On Monday, August 6, 1945, an American bomber dropped a nuclear bomb on the Japanese city, Hiroshima. Thousands of people died, some of which ran burning alive to the river that runs through the city, jumped in to try to save themselves, and died there. Their relatives went there and scattered flowers on the river in their honour. That's where the title, The Flowers of Hiroshima, comes from.
The novel takes place 14 years after the end of the war. An American comes to Hiroshima, and rents a room from the narrator of the novel, a Japanese woman who lives in the house with her husband, and her kids. Her sister lives there also. She doesn't want to tell this American anything about the bombing and the impact that has had on their lives, but it slowly comes out.
It is an interesting novel, sometimes quite beautiful, but this horrible event is always lurking in the background. It touches, or taints everything in this family's life. It shows very well how the brutality of war can have consequences far beyond the war itself. That of course isn't something that only applies to this event. All nations that take part in wars deal with the consequences of those wars long after peace treaties have been signed. But it is difficult to find an single event with one bomb that took place in a war that matches the bombing of Hiroshima. And that is always there in the background.
I thought it was an interesting novel in most aspects. There was one thing though that I did wonder about and that is the fact that the writer is a Swedish American, and not Japanese. If she had decided to make the narrator the American of the novel who is looking at the Japanese and trying to understand what happened there I think it would have been different, but she makes the Japanese woman the narrator. It didn't really bother me as such, but still, because of this, there were a few times when I thought to myself how would a Japanese writer have described this.
Edita Morris did have some connection to Japan. For example, her son, Ivan Morris, visited Hiroshima very soon after the bomb was dropped, and the novel is to some extend based on his experiences of being there. Edita, and her husband later founded a rest house in Hiroshima for victims of the bomb. So she clearly had connection to Hiroshima, and the events that took place there, but I did occasionally wonder if she got the cultural aspect correctly, or if something had got lost in translation.

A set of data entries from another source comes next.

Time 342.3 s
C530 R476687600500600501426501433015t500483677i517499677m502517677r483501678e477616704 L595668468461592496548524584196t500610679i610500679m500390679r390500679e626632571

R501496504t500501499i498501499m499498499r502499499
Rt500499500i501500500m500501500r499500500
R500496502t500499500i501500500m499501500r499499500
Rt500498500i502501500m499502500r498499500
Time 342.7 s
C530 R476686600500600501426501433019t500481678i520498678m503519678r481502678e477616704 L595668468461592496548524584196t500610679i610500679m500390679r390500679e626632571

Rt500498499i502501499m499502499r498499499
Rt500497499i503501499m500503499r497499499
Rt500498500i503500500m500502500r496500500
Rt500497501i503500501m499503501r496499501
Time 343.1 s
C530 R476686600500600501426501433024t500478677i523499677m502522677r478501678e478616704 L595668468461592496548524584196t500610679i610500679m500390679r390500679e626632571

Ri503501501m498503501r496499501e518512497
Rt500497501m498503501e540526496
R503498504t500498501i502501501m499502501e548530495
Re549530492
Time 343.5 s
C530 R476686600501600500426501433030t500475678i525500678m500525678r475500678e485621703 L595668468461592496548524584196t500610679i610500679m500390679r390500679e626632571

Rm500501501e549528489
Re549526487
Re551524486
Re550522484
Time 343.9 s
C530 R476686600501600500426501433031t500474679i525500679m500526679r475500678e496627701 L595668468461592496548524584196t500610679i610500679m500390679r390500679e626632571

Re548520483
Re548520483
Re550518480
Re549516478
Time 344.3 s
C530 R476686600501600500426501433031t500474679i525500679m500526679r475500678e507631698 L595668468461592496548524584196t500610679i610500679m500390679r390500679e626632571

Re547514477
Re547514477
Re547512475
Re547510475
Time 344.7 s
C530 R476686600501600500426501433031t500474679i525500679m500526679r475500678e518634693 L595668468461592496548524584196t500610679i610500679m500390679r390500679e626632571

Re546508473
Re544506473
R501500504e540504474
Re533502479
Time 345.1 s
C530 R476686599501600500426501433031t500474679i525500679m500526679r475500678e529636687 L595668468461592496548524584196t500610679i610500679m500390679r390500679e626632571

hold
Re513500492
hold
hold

Despite this, I enjoyed the novel very much. It moved me at times. And to be honest, I can't point to anything she got wrong, after all I'm not from Japan either. I think it is definitely worth the read, and the bombing of Hiroshima is really worth remembering. It is a stark reminder of just how brutal wars can be. But what the novel also shows is the humanity of individuals, how different we are, but at the same time so similar.